Here, we evaluated the occurrence of false positive vertices or clusters from our simulations. We found that every single simulation yielded at least 1 false positive vertex after Bonferroni correction (FWER=1, Fig. 2). We noted that the FWER of 0.97 (SE=0.02) found for LMMs in the scenario of “1000 associated vertices,” came from three simulations returning no significant associations.

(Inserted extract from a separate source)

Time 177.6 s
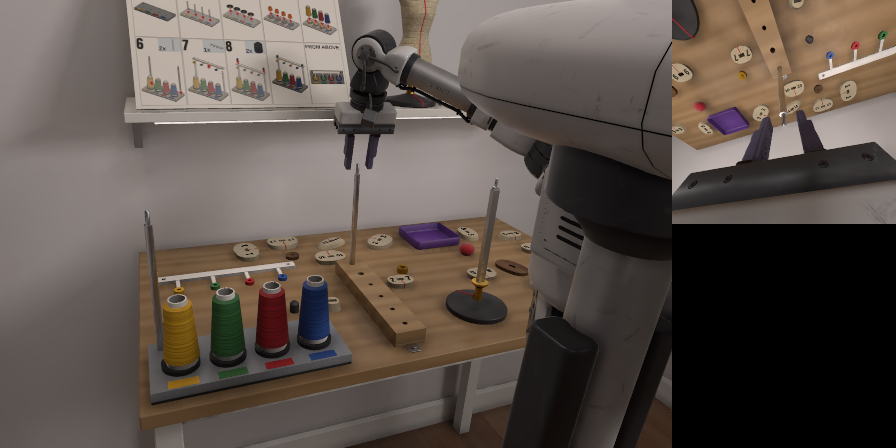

When evaluating the results at a cluster level, we found that using GLMs almost always resulted in one or more false positive cluster (Fig. 2; Table S1 in the Supplemental Material), leading to cluster FWER>85%. Cluster FWER was reduced to 49% to 72% using LMMs (Fig. 2; Table S1 in the Supplemental Material). Despite this improvement, no model ensured a cluster-FWER below 5%. LMMs also minimized the proportion of false positive clusters (cluster FDR), compared with the GLM approaches. At the extreme, more than 70% of the significant clusters were false positives using GLMs without covariate. This reduced to about 60% when controlling for age, sex, and ICV and further reduced to <17% using LMMs (Fig. 2; Table S1 in the Supplemental Material).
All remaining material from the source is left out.